R/matstat.R

Defines functions tfceFn rollFun findExtremaMatrix findExtrema

Documented in findExtrema findExtremaMatrix rollFun tfceFn

#
# <<< statistics on matrices >>> --------
#

#' Find local/global peaks (maxima) and valleys (minima) of a vector
#' 
#' \code{findExtrema} identifies local (or global) peaks and valleys of a 
#' vector (or subviews of a matrix or array).
#' @param x an integer or numeric vector, matrix, or array
#' @param n the number of neighbouring points (default: 1L) to the left and to 
#' the right of each data point; a data point is a local minimum/maximum if it 
#' is below/above all data points in its neighbourhood. See also Details.
#' @param global logical value whether global extrema should be identified
#' instead of local extrema (default: FALSE). If TRUE, \code{n} is ignored.
#' See Note.
#' @param along_dim the dimension of \code{x} which defines the vectors that
#' should be tested for local extrema. If \code{along_dim} is of type character,
#' \code{x} must have named dimnames.
#' @param tail character string defining how tails should be handled (might be
#' abbreviated): "if_plateau" (the default) means extrema at the tails of the 
#' vector are only valid if they are part of a plateau; "never" means no 
#' extrema at the tails; "do_not_care" means no special treatment of extrema 
#' at the tails
#' @param constant the value (an integer value between 0 and 3 or NA) which 
#' should be assigned to the elements of constant vectors (default: 3L)
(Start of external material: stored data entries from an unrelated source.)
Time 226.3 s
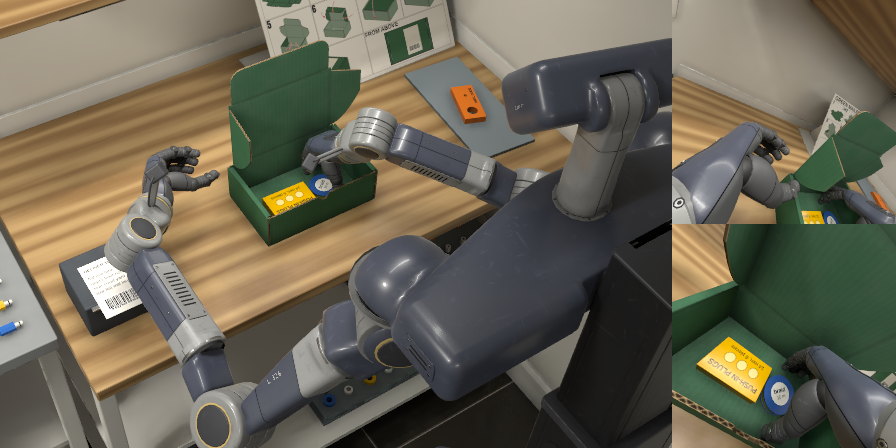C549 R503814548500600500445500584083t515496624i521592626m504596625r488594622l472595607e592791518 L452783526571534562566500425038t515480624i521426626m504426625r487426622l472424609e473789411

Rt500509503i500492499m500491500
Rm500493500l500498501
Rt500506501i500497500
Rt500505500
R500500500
#' @param topN a positive integer scalar; if not NULL (the default), the local 
#' extrema must be among the top N highest/lowest extrema to be marked as such. 
#' If there are ties, all of them are returned.
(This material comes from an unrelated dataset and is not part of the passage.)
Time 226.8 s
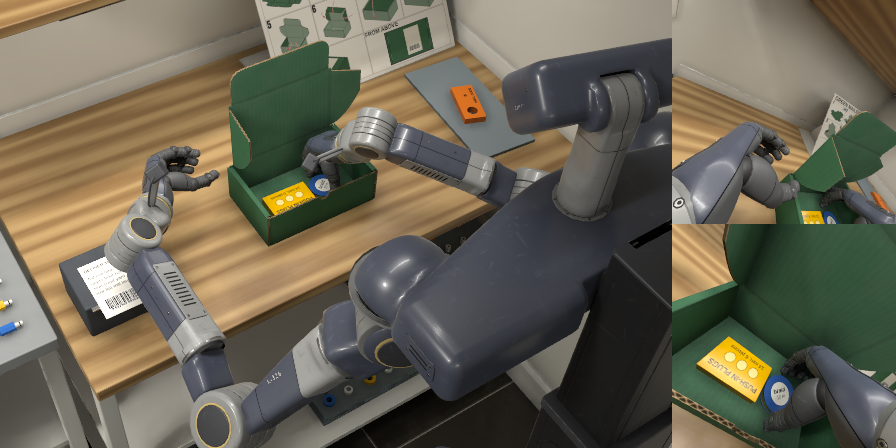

#' @param has_NA if FALSE, x is not checked for missing values, thereby speeding
#' up the computations; if has_NA is NULL (default), a fast check is performed 
#' and if x has missing values, special corrections are applied (see Details).
#' @details There are four special features of \code{findExtrema}. First, 
#' repeated neighbouring values ('plateaus') are treated as if they were a 
#' single data point. This has two consequences: 1) If the plateau is a local 
#' extrema, all points of the plateau are considered as extrema. 2) The 
#' argument 'n' of \code{findExtrema} is applied on the 'unitized' (de-repeated)
#' vector.\cr
#' Second, extrema at the tails (the first and last elements of the vector) 
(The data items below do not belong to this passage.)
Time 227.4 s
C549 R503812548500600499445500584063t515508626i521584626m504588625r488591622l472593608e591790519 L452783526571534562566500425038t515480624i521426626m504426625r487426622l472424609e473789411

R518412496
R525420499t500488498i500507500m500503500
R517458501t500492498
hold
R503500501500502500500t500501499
#' are often problematic, because for those data points, only one-sided 
#' comparisons are available. By default, \code{findExtrema} considers such
#' endpoints as local minima/maxima if they are part of a plateau (i.e. if 
#' the endpoint is equal to its nearest neighbour). However, this behaviour
#' can be changed by setting the argument 'tail' to "never" or "do_not_care".\cr
#' Third, neighbours of a missing value are returned as missing values because 
#' if a given data window has at least one missing value, no minimum or 
#' maximum can be computed.
#' @note Instead of setting 'global' to TRUE, you can also set 'n' large 
#' enough (e.g. length(x)) to achieve the same effect.
#' @export
#' @return \code{findExtrema} returns an object of the same shape and length 
#' as \code{x}, recoding the original values in \code{x} to integer values 0, 1, 
#' 2, or NA, where 0 refers to data points which are neither minima nor maxima, 
#' 1 stands for local minima, 2 for local maxima, and NA for not available. 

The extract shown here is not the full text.